Это было уже очень серьёзно. Тем более что популярность Антония и его товарища по консульству Публия Долабеллы в Риме крепко пошатнулась. Вот как описал это Веллей Патеркул: «В конце концов, обнаружилась неистовая страсть консулов Антония и Долабеллы к незаконному владычеству. Антоний захватил семьсот миллионов сестерциев, оставленных Цезарем на хранение в храме Опы, записки Цезаря были искажены вымыслом и уступками прав гражданства – всему была назначена цена, ибо консул продавал государство»[267].
В своих явно коррупционных действиях Антоний опять-таки не был оригиналом. Поздняя республика грешила коррупцией на самом высоком уровне. Чего только стоила деятельность публиканов в провинциях, каковые подвергались натуральному разграблению. А ведь назначения туда они получали в сенате, и ох как многие и многие сенаторы крепко наживались на такого рода назначениях. «Отцы отечества» получали как мзду за предоставления публиканам права собирать подати, а вернее, обирать тамошнее население, так и благодарственные подношения по итогам публиканских «трудов».
Возможно, в обычное время деятельность Антония и Долабеллы не вызвала бы общественного недовольства, но вот на фоне так успешно демонстрируемого бескорыстия Октавиана и его готовности разориться ради раздачи народу завещанных Цезарем денежных даров возмущение проснулось и усиливалось. Да и непрекращающиеся нападки консула на Октавиана создавали впечатление (а может, и иллюзию), что «юный Г. Цезарь ежедневно подвергался козням Антония»[268]. В итоге «государство, подавляемое владычеством Антония, замерло от ужаса: у всех негодование и горе и ни у кого нет силы к сопротивлению»[269].

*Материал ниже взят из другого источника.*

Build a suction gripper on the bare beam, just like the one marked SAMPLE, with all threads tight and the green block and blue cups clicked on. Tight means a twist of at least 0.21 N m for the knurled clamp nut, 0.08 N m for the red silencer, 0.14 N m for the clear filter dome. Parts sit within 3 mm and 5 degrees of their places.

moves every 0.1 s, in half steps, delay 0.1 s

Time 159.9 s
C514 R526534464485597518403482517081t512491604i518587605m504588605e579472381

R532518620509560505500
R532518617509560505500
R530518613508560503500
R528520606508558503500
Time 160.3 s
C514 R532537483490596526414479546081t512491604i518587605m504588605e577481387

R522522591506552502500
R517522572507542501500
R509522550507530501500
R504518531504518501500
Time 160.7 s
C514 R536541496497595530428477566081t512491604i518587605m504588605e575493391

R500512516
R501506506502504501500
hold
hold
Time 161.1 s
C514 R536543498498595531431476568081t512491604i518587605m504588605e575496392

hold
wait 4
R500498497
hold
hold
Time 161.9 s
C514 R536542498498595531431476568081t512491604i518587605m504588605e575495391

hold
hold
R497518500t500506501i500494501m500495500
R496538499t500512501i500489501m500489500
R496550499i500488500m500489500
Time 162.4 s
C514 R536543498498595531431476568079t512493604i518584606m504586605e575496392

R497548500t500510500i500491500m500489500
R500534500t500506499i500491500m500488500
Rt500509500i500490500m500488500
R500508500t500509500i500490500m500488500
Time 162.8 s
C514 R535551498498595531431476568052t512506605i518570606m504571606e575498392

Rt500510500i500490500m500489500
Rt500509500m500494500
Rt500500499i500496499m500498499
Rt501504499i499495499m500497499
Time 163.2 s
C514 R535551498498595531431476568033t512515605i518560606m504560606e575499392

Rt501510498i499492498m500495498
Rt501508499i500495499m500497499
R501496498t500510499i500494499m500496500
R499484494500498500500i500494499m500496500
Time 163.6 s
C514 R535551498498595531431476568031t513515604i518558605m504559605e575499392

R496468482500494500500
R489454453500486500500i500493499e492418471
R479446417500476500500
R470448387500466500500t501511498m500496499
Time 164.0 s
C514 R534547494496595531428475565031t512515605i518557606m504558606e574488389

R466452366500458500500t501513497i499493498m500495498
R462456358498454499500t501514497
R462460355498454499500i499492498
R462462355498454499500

Конечно, такое описание Рима лета 44 г. до н. э. кажется уж больно ужасающим. Невольно вспоминается, что у многих и многих историков репутация Веллея Патеркула, прямо скажем, небезупречна. Ещё в XVIII в. Монтескье уличил его в приверженности к льстивости, а историк XX в. сэр Рональд Сайм безжалостно оценивал его как автора лживого, болтливого и раболепствующего[270]. Безусловно, Патеркул в своей «Римской истории» целиком на стороне Октавиана, будущего Августа, и потому противники его изображаются самым недоброжелательным образом. Однако в рассматриваемом случае этот римский историк в целом заслуживает доверия, ибо последующие события многие из его характеристик общественных настроений тех дней подтвердили.